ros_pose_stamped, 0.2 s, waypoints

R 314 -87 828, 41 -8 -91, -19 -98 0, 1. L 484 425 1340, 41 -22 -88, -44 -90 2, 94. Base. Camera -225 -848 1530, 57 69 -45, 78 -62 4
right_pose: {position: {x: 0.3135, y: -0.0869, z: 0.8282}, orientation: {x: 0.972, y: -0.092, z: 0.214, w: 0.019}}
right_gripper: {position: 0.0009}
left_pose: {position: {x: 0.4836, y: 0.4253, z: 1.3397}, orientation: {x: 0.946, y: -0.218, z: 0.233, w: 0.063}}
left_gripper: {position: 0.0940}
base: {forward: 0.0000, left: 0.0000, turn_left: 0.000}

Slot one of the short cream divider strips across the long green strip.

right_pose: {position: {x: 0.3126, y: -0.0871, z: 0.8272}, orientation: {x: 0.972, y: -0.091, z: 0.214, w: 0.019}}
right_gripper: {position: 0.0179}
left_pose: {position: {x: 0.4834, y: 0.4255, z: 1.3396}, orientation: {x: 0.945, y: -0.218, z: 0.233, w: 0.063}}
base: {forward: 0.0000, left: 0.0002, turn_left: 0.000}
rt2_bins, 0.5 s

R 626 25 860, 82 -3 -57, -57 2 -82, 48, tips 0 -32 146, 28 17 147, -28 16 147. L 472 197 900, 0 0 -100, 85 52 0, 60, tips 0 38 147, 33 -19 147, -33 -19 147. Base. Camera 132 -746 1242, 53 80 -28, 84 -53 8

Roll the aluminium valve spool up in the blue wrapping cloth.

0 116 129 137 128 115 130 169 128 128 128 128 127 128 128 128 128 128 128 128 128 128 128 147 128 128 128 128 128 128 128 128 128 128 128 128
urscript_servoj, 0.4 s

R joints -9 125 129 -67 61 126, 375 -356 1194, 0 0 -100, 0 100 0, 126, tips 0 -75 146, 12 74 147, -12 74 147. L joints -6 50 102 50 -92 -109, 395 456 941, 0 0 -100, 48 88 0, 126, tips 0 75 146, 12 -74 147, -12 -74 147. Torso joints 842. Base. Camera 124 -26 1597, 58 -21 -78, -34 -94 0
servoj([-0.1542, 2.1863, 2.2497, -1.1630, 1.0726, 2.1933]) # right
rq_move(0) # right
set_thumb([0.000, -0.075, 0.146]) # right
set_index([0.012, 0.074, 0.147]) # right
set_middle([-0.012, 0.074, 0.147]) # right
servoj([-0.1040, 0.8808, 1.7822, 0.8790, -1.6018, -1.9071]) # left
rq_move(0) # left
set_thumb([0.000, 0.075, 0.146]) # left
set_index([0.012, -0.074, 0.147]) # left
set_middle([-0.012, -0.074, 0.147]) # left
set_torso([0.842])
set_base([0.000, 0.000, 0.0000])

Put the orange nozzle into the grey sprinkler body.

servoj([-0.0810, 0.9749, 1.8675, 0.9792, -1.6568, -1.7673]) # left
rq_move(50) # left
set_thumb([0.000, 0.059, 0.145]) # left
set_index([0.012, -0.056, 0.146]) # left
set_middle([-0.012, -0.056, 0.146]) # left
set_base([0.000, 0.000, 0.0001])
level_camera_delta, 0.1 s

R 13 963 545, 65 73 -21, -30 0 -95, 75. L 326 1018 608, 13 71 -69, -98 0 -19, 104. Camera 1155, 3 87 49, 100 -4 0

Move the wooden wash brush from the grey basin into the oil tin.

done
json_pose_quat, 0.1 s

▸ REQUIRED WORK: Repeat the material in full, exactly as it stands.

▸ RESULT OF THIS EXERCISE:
ros_pose_stamped, 0.2 s, waypoints

R 314 -87 828, 41 -8 -91, -19 -98 0, 1. L 484 425 1340, 41 -22 -88, -44 -90 2, 94. Base. Camera -225 -848 1530, 57 69 -45, 78 -62 4
right_pose: {position: {x: 0.3135, y: -0.0869, z: 0.8282}, orientation: {x: 0.972, y: -0.092, z: 0.214, w: 0.019}}
right_gripper: {position: 0.0009}
left_pose: {position: {x: 0.4836, y: 0.4253, z: 1.3397}, orientation: {x: 0.946, y: -0.218, z: 0.233, w: 0.063}}
left_gripper: {position: 0.0940}
base: {forward: 0.0000, left: 0.0000, turn_left: 0.000}

Slot one of the short cream divider strips across the long green strip.

right_pose: {position: {x: 0.3126, y: -0.0871, z: 0.8272}, orientation: {x: 0.972, y: -0.091, z: 0.214, w: 0.019}}
right_gripper: {position: 0.0179}
left_pose: {position: {x: 0.4834, y: 0.4255, z: 1.3396}, orientation: {x: 0.945, y: -0.218, z: 0.233, w: 0.063}}
base: {forward: 0.0000, left: 0.0002, turn_left: 0.000}
rt2_bins, 0.5 s

R 626 25 860, 82 -3 -57, -57 2 -82, 48, tips 0 -32 146, 28 17 147, -28 16 147. L 472 197 900, 0 0 -100, 85 52 0, 60, tips 0 38 147, 33 -19 147, -33 -19 147. Base. Camera 132 -746 1242, 53 80 -28, 84 -53 8

Roll the aluminium valve spool up in the blue wrapping cloth.

0 116 129 137 128 115 130 169 128 128 128 128 127 128 128 128 128 128 128 128 128 128 128 147 128 128 128 128 128 128 128 128 128 128 128 128
urscript_servoj, 0.4 s

R joints -9 125 129 -67 61 126, 375 -356 1194, 0 0 -100, 0 100 0, 126, tips 0 -75 146, 12 74 147, -12 74 147. L joints -6 50 102 50 -92 -109, 395 456 941, 0 0 -100, 48 88 0, 126, tips 0 75 146, 12 -74 147, -12 -74 147. Torso joints 842. Base. Camera 124 -26 1597, 58 -21 -78, -34 -94 0
servoj([-0.1542, 2.1863, 2.2497, -1.1630, 1.0726, 2.1933]) # right
rq_move(0) # right
set_thumb([0.000, -0.075, 0.146]) # right
set_index([0.012, 0.074, 0.147]) # right
set_middle([-0.012, 0.074, 0.147]) # right
servoj([-0.1040, 0.8808, 1.7822, 0.8790, -1.6018, -1.9071]) # left
rq_move(0) # left
set_thumb([0.000, 0.075, 0.146]) # left
set_index([0.012, -0.074, 0.147]) # left
set_middle([-0.012, -0.074, 0.147]) # left
set_torso([0.842])
set_base([0.000, 0.000, 0.0000])

Put the orange nozzle into the grey sprinkler body.

servoj([-0.0810, 0.9749, 1.8675, 0.9792, -1.6568, -1.7673]) # left
rq_move(50) # left
set_thumb([0.000, 0.059, 0.145]) # left
set_index([0.012, -0.056, 0.146]) # left
set_middle([-0.012, -0.056, 0.146]) # left
set_base([0.000, 0.000, 0.0001])
level_camera_delta, 0.1 s

R 13 963 545, 65 73 -21, -30 0 -95, 75. L 326 1018 608, 13 71 -69, -98 0 -19, 104. Camera 1155, 3 87 49, 100 -4 0

Move the wooden wash brush from the grey basin into the oil tin.

done
json_pose_quat, 0.1 s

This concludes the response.